Density-Based Clustering Validation (DBCV)¶
Formula¶
\[
\mathrm{DBCV}
=
\sum_{i=1}^k \frac{|C_i|}{n}\,V(C_i)
\]
\[
V(C_i)=\frac{\mathrm{Sep}(C_i)-\mathrm{Spar}(C_i)}
{\max\{\mathrm{Sep}(C_i),\mathrm{Spar}(C_i)\}}
\]
Parameters¶
- \(C_i\): cluster \(i\)
- \(|C_i|\): size of cluster \(i\)
- \(n\): total number of clustered points
- \(\mathrm{Spar}(C_i)\): density-based sparseness (internal density weakness)
- \(\mathrm{Sep}(C_i)\): density-based separation from the nearest other cluster
What it means¶
Internal clustering score designed for density-based clusters (e.g., arbitrary shapes), balancing density separation against internal sparseness.
What it's used for¶
- Evaluating DBSCAN/HDBSCAN-style clustering.

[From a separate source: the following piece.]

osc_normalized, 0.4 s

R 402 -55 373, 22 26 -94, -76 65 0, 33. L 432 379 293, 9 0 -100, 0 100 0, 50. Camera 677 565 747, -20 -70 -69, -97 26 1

- Comparing density-based clusterings where centroid-based metrics fail.
Key properties¶
- Typically interpreted on \([-1,1]\) with higher better
- Better aligned with non-convex clusters than centroid-based indices
Common gotchas¶
- Multiple DBCV implementations differ in exact density graph details.
- Noise/outlier handling is implementation-specific and can change the score.
Example¶
If clusters are internally dense and well-separated in density space, \(\mathrm{Sep}\gg \mathrm{Spar}\), so DBCV is high.
How to Compute (Pseudocode)¶
Input: data points, cluster labels (and metric-specific settings)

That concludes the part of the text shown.